MESSAGGIO DEL Dott. Prof. ERMINIO LONGHINI, PRESIDENTE ONORARIO FEDERAVO, A TUTTI I VOLONTARI AVO
Cari volontari,
in questi giorni ho avuto notizia dai miei colleghi curanti che la mia malattia ha imboccato il
rettilineo d’arrivo. Devo iniziare una chemioterapia che dovrebbe concedermi ancora un
periodo di vita, quanto lungo non è possibile dire. Sia la volontà del Padre che sa quale è il mio
vero Bene.
Tempo, quindi, di bilanci personali con tanti pesi negativi, ma anche la gioia di vedere
chiaramente i doni ricevuti dal Padre con l’intercessione di Maria Madre: la Fede, la professione
più bella, la famiglia, le amicizie, le Scuole di vita (San Vincenzo, Centro San Fedele dei
Gesuiti, Gruppi familiari, Movimento dei Focolari) e naturalmente l’AVO e l’AFCV, e ancora,
perché no, i cani che aiutano a superare i momenti tristi con il loro incondizionato affetto.

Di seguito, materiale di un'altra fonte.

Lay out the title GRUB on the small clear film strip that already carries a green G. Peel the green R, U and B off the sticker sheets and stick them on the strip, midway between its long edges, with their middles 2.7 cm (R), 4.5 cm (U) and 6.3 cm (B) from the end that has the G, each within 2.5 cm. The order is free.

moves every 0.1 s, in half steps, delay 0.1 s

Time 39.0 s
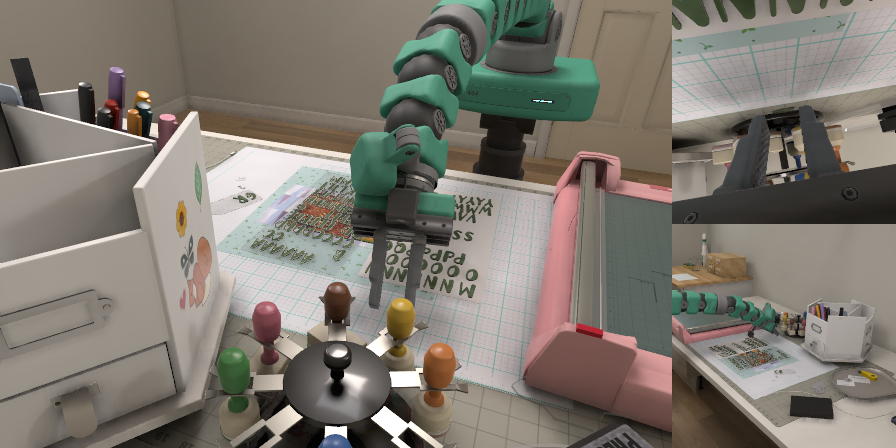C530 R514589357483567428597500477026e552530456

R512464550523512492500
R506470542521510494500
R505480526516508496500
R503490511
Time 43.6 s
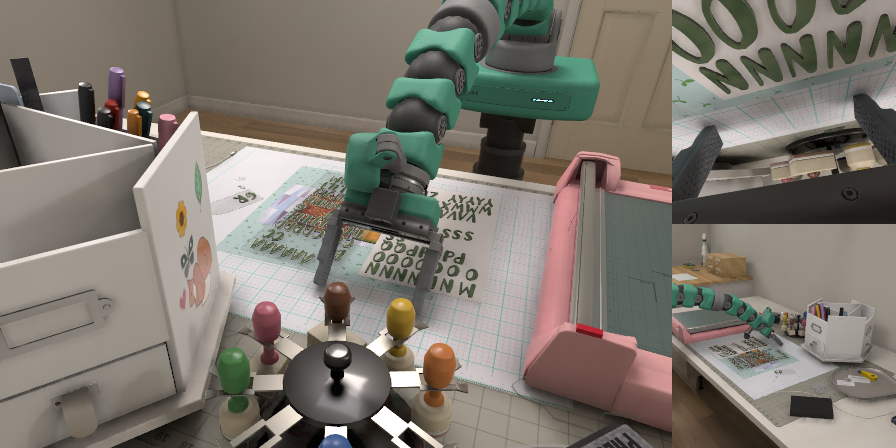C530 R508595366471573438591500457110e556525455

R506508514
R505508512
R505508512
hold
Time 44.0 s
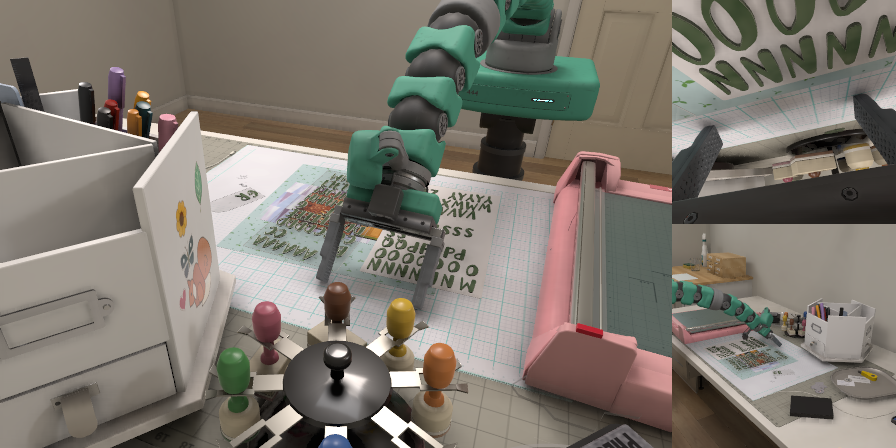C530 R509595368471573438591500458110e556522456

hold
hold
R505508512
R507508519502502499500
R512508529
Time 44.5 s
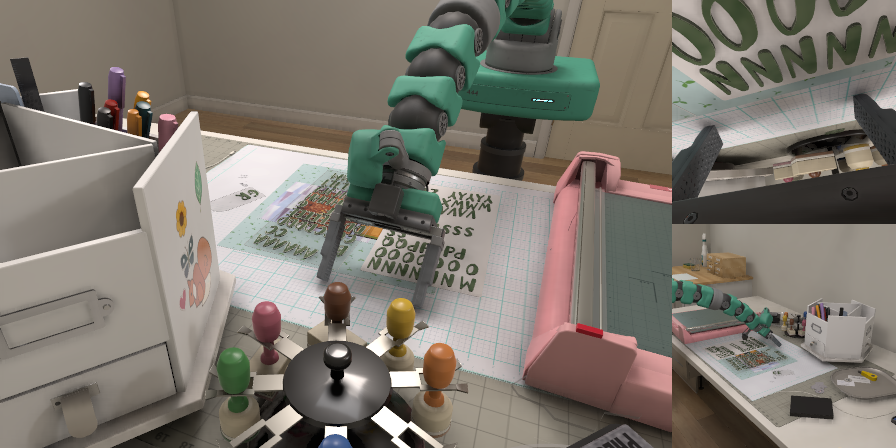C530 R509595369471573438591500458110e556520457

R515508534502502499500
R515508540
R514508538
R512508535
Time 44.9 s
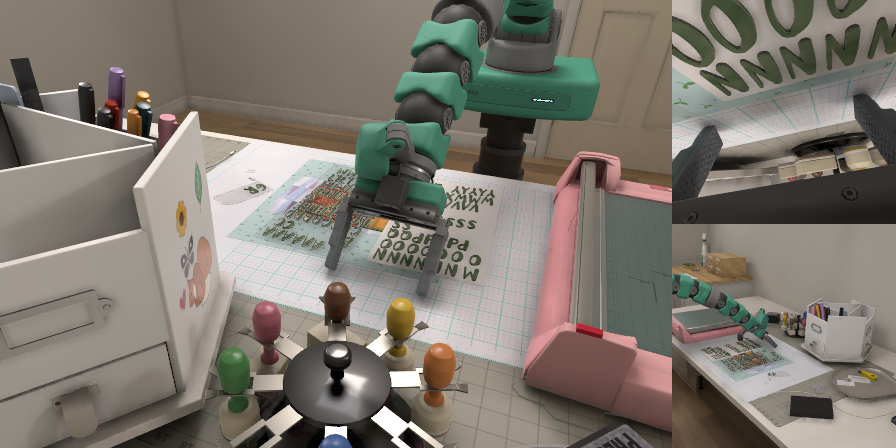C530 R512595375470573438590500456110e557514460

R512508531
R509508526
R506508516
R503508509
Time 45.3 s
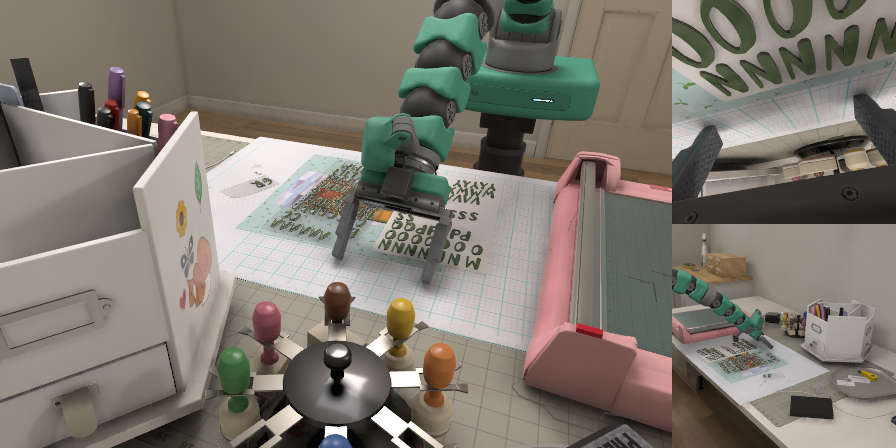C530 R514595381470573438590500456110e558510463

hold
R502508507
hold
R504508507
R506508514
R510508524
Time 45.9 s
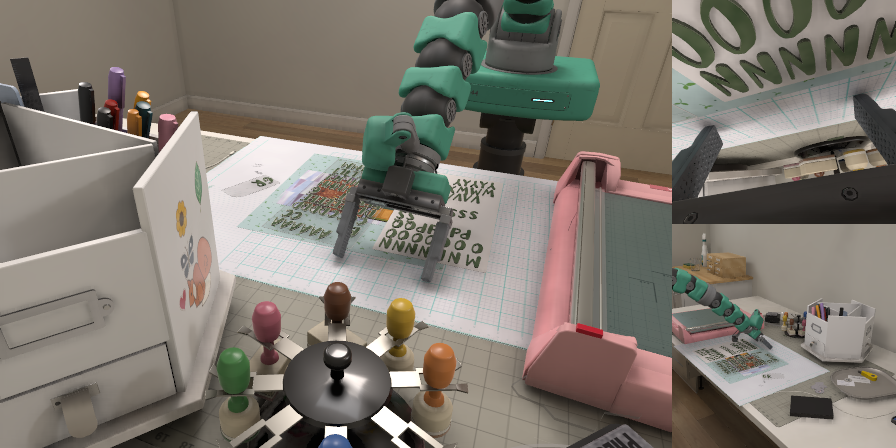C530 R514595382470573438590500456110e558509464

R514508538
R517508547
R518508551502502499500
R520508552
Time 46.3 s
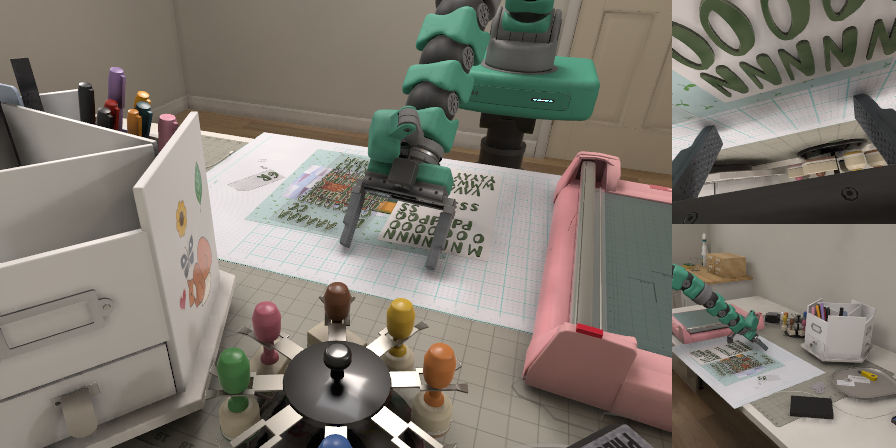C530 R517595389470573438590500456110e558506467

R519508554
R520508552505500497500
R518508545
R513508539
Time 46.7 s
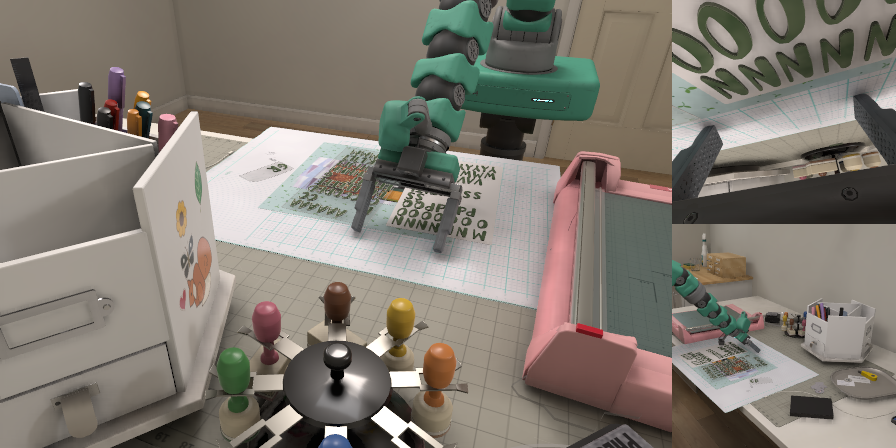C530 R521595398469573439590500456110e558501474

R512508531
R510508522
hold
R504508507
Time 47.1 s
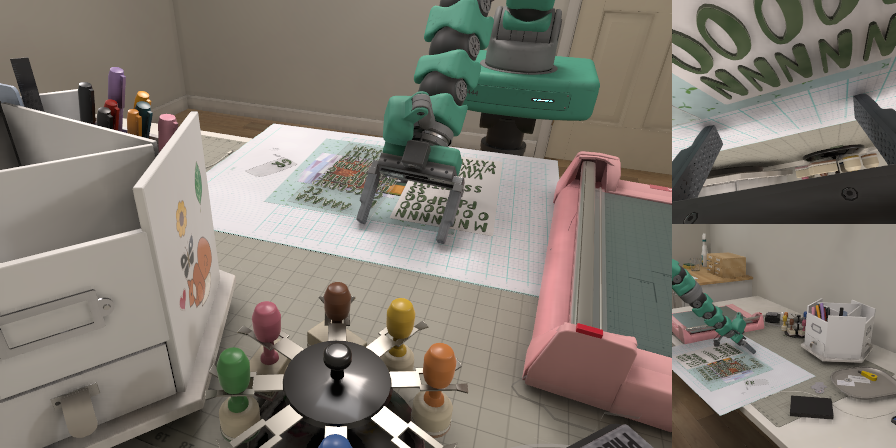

Quando la vita è al tramonto, infatti, non mancano i momenti bui, ma neppure i momenti di
luce, di letizia, di consolazione.
Ricordo passo a passo il sorgere di una idea insistente: la malattia deve essere vita, e pur nella
sofferenza deve essere occasione di momenti lieti e fruttuosi. Momenti che si possono trovare
nella meditazione e nella preghiera non più distratta a causa dei tanti impegni, nella lettura della
Parola di Dio e anche nella necessità di amare e di donarsi. Tuttavia, per essere l’ “amore”,
bisogna essere in due o più e giungere così alla reciprocità. La reciprocità è essenziale per una
vita vera, e da questa convinzione nacque l’AVO. Ricordo come fossi stato preso dalla letizia
di costruire qualcosa che potesse portare alla reciprocità, tanto preso nel veder crescere il nostro
volontariato e di poter comunicare queste scoperte che venivano dalla gratuità (fonte di letizia),
da non rendermi conto di essere stato solamente uno strumento del Padre, guidato da Maria.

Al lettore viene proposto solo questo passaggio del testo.